Migrants who are in Immigration and Customs Enforcment (ICE) custody are at risk of contracting a serious disease while living in detention centers, a new report on quarantining suggests. Some 2,000 migrants had been quarantined by ICE as of March 7, Reuters reported Sunday, some for illnesses as serious as mumps and the flu. Bustle reached out to ICE for comment.
According to Reuters, one of the last reported quarantines ocurred at Pine Prairie ICE Processing Center in Louisiana. A detainee there told Reuters how difficult quarantine was, when he was reportedly not allowed visits to the library, dining hall, or other public parts of the center. Not even his attorney was allowed into see him, despite the fact that his case continued, Reuters reported.

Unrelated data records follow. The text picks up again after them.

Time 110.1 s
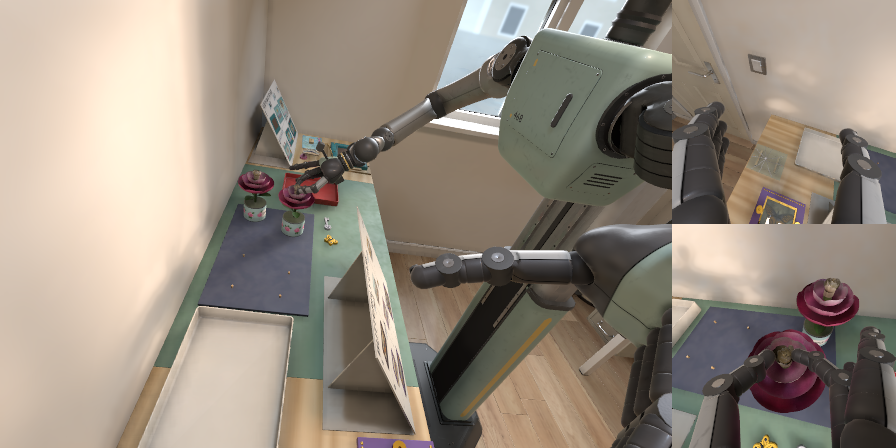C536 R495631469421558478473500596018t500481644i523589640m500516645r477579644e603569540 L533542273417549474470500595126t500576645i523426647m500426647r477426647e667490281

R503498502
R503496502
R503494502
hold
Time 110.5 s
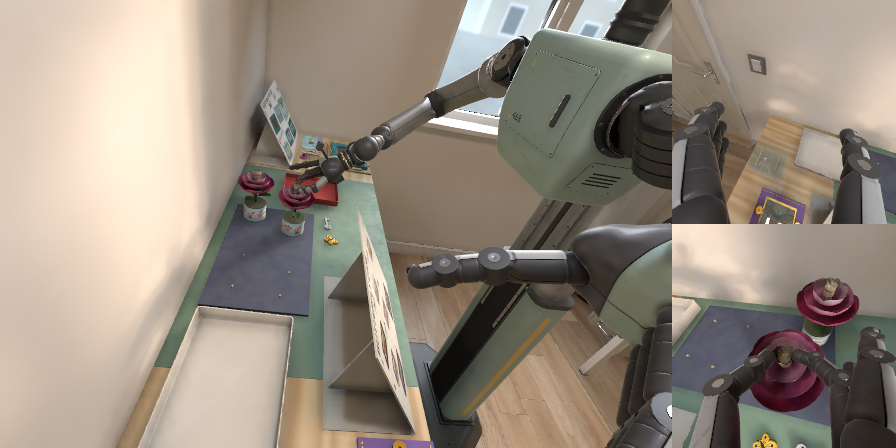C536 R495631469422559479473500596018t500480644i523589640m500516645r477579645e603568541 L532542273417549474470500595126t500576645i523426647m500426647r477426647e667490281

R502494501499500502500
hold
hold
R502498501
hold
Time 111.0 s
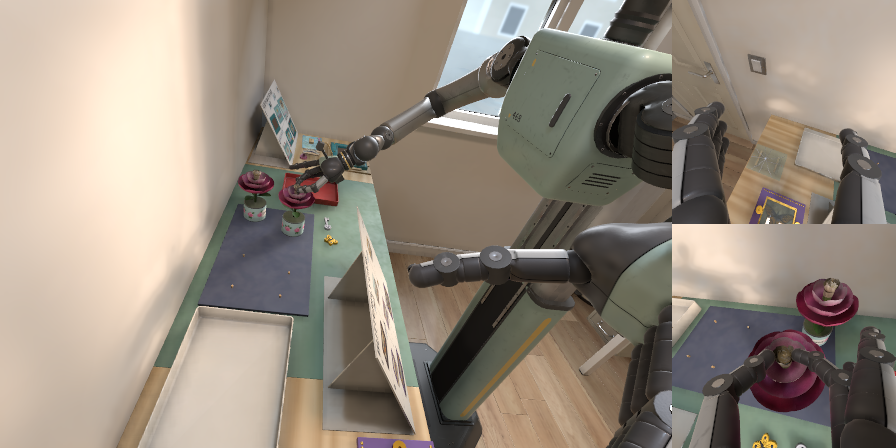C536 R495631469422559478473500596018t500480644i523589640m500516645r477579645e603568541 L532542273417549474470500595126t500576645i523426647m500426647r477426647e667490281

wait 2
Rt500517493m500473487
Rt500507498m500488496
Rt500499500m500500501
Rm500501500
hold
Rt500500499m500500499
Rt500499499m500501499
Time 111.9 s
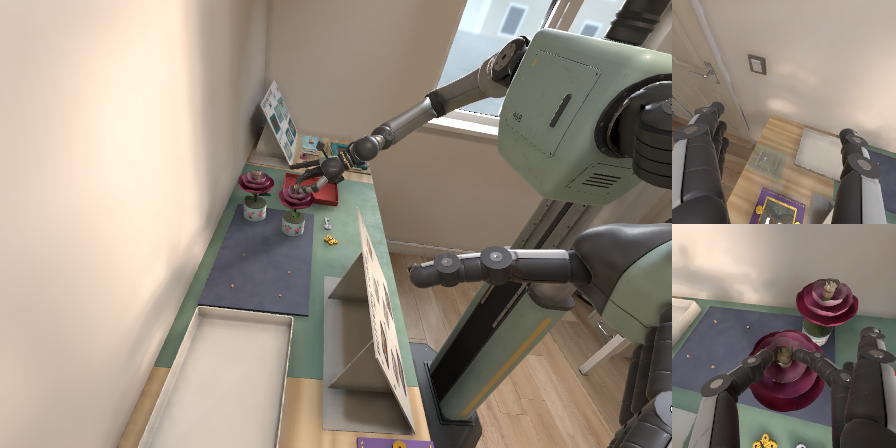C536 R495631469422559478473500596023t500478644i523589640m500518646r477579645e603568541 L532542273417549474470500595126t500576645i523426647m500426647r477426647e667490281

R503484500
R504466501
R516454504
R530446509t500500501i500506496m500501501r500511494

"When there is just one person who is sick, everybody pays," 19-year-old Christian Mejia said. He was locked down in his dorm after several cases of the mumps were reported. "We were locked in our bunkers — before, they would take us out to the dining hall, but due to the quarantine, they brought us food in disposable plates," he told TIME.
After that, Mejia was ordered sent back to Honduras — even though the time with his legal representation was reportedly limited due to the quarantine. They were finally able to see him in February after he complained, one day after he was ordered deported.
TIME reported that there were a number of clients both represented by the Southern Poverty Law Center and a group called ISLA that weren't able to reach their attorneys back in February. Attorneys said the situation became "disastrous" not just because they couldn't meet directly, but also because the detainees couldn't go to the law library, where much of the paperwork is kept.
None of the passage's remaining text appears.